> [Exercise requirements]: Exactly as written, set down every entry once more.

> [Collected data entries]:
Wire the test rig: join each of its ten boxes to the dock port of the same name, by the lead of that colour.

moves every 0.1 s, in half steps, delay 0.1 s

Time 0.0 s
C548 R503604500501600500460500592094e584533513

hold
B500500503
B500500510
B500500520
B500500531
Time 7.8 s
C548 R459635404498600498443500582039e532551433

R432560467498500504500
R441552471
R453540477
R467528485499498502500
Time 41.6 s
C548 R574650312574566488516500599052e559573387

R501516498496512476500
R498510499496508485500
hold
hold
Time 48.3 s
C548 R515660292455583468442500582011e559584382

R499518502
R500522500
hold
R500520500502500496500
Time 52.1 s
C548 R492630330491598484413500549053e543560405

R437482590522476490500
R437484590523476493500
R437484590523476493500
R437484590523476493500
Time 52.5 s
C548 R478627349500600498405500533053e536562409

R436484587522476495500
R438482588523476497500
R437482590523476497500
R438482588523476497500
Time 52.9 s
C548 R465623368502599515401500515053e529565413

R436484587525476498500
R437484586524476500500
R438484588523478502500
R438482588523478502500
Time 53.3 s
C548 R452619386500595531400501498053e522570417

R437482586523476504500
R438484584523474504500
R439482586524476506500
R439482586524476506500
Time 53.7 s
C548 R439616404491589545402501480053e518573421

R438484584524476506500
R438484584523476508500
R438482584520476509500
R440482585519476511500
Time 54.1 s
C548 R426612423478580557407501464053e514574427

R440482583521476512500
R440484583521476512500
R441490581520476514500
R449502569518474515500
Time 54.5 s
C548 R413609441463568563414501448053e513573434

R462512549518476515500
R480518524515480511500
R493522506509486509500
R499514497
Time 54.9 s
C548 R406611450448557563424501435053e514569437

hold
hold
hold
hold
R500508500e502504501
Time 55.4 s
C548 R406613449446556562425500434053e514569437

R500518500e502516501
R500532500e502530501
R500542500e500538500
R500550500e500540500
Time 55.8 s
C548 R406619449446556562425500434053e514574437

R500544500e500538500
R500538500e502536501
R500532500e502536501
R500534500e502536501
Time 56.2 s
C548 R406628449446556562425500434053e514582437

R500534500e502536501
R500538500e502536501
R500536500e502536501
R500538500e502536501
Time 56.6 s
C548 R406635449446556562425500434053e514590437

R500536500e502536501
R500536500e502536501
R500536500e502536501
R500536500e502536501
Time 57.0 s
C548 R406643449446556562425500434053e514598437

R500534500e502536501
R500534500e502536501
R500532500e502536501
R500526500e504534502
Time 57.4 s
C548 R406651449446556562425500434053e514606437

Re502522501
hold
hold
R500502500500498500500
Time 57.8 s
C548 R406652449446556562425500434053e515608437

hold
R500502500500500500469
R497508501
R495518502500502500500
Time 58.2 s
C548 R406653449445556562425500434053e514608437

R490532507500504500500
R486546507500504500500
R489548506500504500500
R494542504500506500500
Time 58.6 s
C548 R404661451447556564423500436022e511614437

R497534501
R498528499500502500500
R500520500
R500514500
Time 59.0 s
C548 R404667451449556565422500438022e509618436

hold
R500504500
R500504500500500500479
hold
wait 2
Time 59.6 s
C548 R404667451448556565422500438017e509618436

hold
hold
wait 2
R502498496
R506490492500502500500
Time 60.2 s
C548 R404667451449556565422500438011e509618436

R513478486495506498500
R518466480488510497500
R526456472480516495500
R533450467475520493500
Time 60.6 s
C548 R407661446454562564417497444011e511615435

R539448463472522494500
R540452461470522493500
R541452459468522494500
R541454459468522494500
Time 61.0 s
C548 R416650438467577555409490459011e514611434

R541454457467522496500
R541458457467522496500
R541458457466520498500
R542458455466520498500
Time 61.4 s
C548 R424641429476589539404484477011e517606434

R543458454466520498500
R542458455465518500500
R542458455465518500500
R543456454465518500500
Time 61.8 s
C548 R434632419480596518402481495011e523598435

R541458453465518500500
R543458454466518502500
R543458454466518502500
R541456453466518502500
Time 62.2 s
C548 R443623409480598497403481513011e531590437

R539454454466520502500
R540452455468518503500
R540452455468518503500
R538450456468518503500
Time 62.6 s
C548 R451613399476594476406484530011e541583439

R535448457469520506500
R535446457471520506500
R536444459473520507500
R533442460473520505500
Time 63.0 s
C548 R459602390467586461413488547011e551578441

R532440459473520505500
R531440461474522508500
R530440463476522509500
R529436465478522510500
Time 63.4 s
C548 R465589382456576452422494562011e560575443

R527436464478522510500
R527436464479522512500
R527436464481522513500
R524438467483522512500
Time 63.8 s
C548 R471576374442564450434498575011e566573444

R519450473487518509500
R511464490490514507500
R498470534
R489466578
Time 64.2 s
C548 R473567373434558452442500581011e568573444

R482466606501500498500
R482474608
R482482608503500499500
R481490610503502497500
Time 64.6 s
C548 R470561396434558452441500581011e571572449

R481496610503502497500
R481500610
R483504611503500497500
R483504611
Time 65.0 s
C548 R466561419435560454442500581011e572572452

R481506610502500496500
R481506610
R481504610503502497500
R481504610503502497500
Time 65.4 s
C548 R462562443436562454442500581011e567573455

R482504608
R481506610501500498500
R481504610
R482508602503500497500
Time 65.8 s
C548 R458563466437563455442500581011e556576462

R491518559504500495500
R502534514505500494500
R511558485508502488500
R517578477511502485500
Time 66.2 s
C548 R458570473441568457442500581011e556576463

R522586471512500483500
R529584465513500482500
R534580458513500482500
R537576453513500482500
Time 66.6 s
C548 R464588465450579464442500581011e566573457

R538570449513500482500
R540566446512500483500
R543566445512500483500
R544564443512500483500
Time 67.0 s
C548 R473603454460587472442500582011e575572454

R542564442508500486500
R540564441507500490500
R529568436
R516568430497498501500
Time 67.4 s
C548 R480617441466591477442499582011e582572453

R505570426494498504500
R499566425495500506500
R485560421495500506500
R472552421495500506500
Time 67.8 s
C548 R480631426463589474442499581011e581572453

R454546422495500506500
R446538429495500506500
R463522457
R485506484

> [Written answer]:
Wire the test rig: join each of its ten boxes to the dock port of the same name, by the lead of that colour.

moves every 0.1 s, in half steps, delay 0.1 s

Time 0.0 s
C548 R503604500501600500460500592094e584533513

hold
B500500503
B500500510
B500500520
B500500531
Time 7.8 s
C548 R459635404498600498443500582039e532551433

R432560467498500504500
R441552471
R453540477
R467528485499498502500
Time 41.6 s
C548 R574650312574566488516500599052e559573387

R501516498496512476500
R498510499496508485500
hold
hold
Time 48.3 s
C548 R515660292455583468442500582011e559584382

R499518502
R500522500
hold
R500520500502500496500
Time 52.1 s
C548 R492630330491598484413500549053e543560405

R437482590522476490500
R437484590523476493500
R437484590523476493500
R437484590523476493500
Time 52.5 s
C548 R478627349500600498405500533053e536562409

R436484587522476495500
R438482588523476497500
R437482590523476497500
R438482588523476497500
Time 52.9 s
C548 R465623368502599515401500515053e529565413

R436484587525476498500
R437484586524476500500
R438484588523478502500
R438482588523478502500
Time 53.3 s
C548 R452619386500595531400501498053e522570417

R437482586523476504500
R438484584523474504500
R439482586524476506500
R439482586524476506500
Time 53.7 s
C548 R439616404491589545402501480053e518573421

R438484584524476506500
R438484584523476508500
R438482584520476509500
R440482585519476511500
Time 54.1 s
C548 R426612423478580557407501464053e514574427

R440482583521476512500
R440484583521476512500
R441490581520476514500
R449502569518474515500
Time 54.5 s
C548 R413609441463568563414501448053e513573434

R462512549518476515500
R480518524515480511500
R493522506509486509500
R499514497
Time 54.9 s
C548 R406611450448557563424501435053e514569437

hold
hold
hold
hold
R500508500e502504501
Time 55.4 s
C548 R406613449446556562425500434053e514569437

R500518500e502516501
R500532500e502530501
R500542500e500538500
R500550500e500540500
Time 55.8 s
C548 R406619449446556562425500434053e514574437

R500544500e500538500
R500538500e502536501
R500532500e502536501
R500534500e502536501
Time 56.2 s
C548 R406628449446556562425500434053e514582437

R500534500e502536501
R500538500e502536501
R500536500e502536501
R500538500e502536501
Time 56.6 s
C548 R406635449446556562425500434053e514590437

R500536500e502536501
R500536500e502536501
R500536500e502536501
R500536500e502536501
Time 57.0 s
C548 R406643449446556562425500434053e514598437

R500534500e502536501
R500534500e502536501
R500532500e502536501
R500526500e504534502
Time 57.4 s
C548 R406651449446556562425500434053e514606437

Re502522501
hold
hold
R500502500500498500500
Time 57.8 s
C548 R406652449446556562425500434053e515608437

hold
R500502500500500500469
R497508501
R495518502500502500500
Time 58.2 s
C548 R406653449445556562425500434053e514608437

R490532507500504500500
R486546507500504500500
R489548506500504500500
R494542504500506500500
Time 58.6 s
C548 R404661451447556564423500436022e511614437

R497534501
R498528499500502500500
R500520500
R500514500
Time 59.0 s
C548 R404667451449556565422500438022e509618436

hold
R500504500
R500504500500500500479
hold
wait 2
Time 59.6 s
C548 R404667451448556565422500438017e509618436

hold
hold
wait 2
R502498496
R506490492500502500500
Time 60.2 s
C548 R404667451449556565422500438011e509618436

R513478486495506498500
R518466480488510497500
R526456472480516495500
R533450467475520493500
Time 60.6 s
C548 R407661446454562564417497444011e511615435

R539448463472522494500
R540452461470522493500
R541452459468522494500
R541454459468522494500
Time 61.0 s
C548 R416650438467577555409490459011e514611434

R541454457467522496500
R541458457467522496500
R541458457466520498500
R542458455466520498500
Time 61.4 s
C548 R424641429476589539404484477011e517606434

R543458454466520498500
R542458455465518500500
R542458455465518500500
R543456454465518500500
Time 61.8 s
C548 R434632419480596518402481495011e523598435

R541458453465518500500
R543458454466518502500
R543458454466518502500
R541456453466518502500
Time 62.2 s
C548 R443623409480598497403481513011e531590437

R539454454466520502500
R540452455468518503500
R540452455468518503500
R538450456468518503500
Time 62.6 s
C548 R451613399476594476406484530011e541583439

R535448457469520506500
R535446457471520506500
R536444459473520507500
R533442460473520505500
Time 63.0 s
C548 R459602390467586461413488547011e551578441

R532440459473520505500
R531440461474522508500
R530440463476522509500
R529436465478522510500
Time 63.4 s
C548 R465589382456576452422494562011e560575443

R527436464478522510500
R527436464479522512500
R527436464481522513500
R524438467483522512500
Time 63.8 s
C548 R471576374442564450434498575011e566573444

R519450473487518509500
R511464490490514507500
R498470534
R489466578
Time 64.2 s
C548 R473567373434558452442500581011e568573444

R482466606501500498500
R482474608
R482482608503500499500
R481490610503502497500
Time 64.6 s
C548 R470561396434558452441500581011e571572449

R481496610503502497500
R481500610
R483504611503500497500
R483504611
Time 65.0 s
C548 R466561419435560454442500581011e572572452

R481506610502500496500
R481506610
R481504610503502497500
R481504610503502497500
Time 65.4 s
C548 R462562443436562454442500581011e567573455

R482504608
R481506610501500498500
R481504610
R482508602503500497500
Time 65.8 s
C548 R458563466437563455442500581011e556576462

R491518559504500495500
R502534514505500494500
R511558485508502488500
R517578477511502485500
Time 66.2 s
C548 R458570473441568457442500581011e556576463

R522586471512500483500
R529584465513500482500
R534580458513500482500
R537576453513500482500
Time 66.6 s
C548 R464588465450579464442500581011e566573457

R538570449513500482500
R540566446512500483500
R543566445512500483500
R544564443512500483500
Time 67.0 s
C548 R473603454460587472442500582011e575572454

R542564442508500486500
R540564441507500490500
R529568436
R516568430497498501500
Time 67.4 s
C548 R480617441466591477442499582011e582572453

R505570426494498504500
R499566425495500506500
R485560421495500506500
R472552421495500506500
Time 67.8 s
C548 R480631426463589474442499581011e581572453

R454546422495500506500
R446538429495500506500
R463522457
R485506484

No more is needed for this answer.